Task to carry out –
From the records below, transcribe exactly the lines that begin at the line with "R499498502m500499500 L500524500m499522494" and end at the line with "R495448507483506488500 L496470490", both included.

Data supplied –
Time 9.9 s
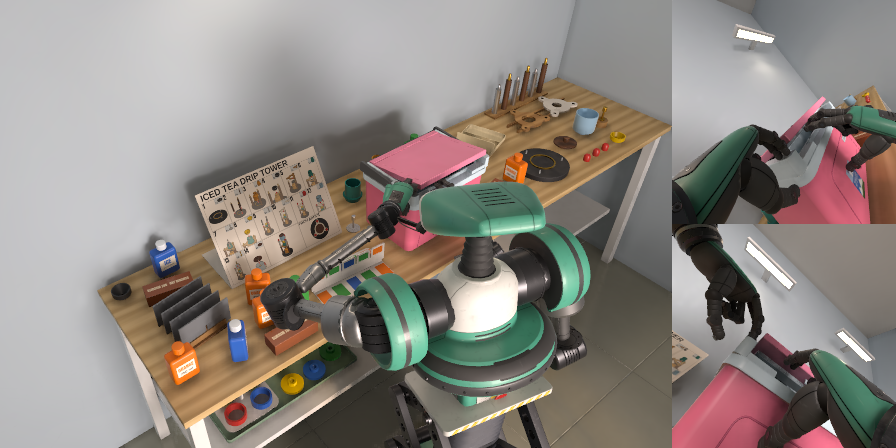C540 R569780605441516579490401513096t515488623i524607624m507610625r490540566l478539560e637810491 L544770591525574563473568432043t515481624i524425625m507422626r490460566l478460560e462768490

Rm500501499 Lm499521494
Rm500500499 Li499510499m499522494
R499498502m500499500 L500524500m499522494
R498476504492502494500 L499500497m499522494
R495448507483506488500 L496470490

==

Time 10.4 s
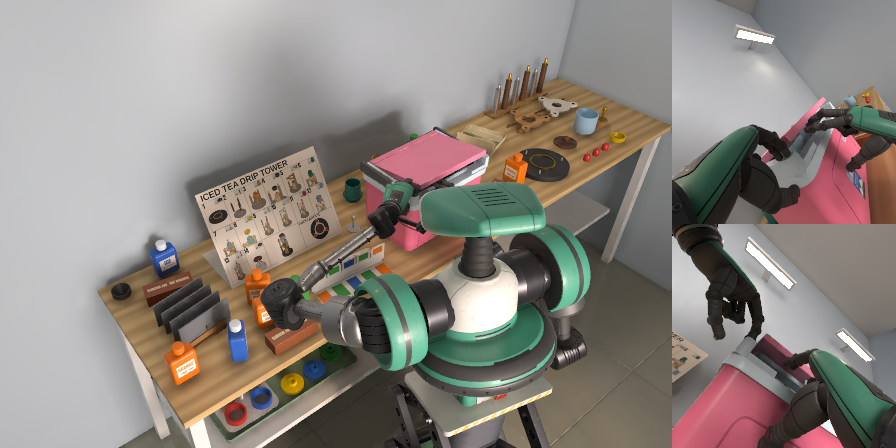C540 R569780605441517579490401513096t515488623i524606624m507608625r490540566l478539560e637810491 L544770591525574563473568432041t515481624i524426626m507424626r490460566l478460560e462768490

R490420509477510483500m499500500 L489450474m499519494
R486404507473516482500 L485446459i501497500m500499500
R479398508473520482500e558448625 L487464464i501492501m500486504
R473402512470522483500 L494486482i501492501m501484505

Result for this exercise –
R499498502m500499500 L500524500m499522494
R498476504492502494500 L499500497m499522494
R495448507483506488500 L496470490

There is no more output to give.